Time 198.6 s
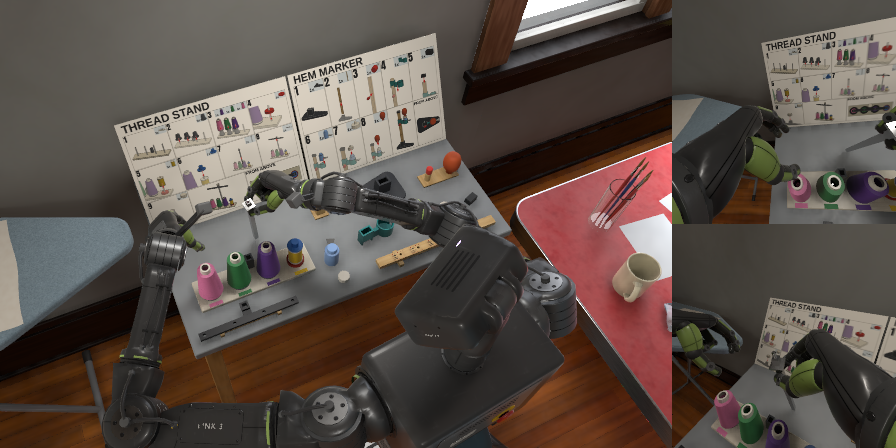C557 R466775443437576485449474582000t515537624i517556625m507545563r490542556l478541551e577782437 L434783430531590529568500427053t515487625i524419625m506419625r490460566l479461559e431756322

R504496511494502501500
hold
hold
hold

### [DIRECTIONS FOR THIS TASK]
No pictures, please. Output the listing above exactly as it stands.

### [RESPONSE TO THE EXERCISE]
Time 198.6 s
C557 R466775443437576485449474582000t515537624i517556625m507545563r490542556l478541551e577782437 L434783430531590529568500427053t515487625i524419625m506419625r490460566l479461559e431756322

R504496511494502501500
hold
hold
hold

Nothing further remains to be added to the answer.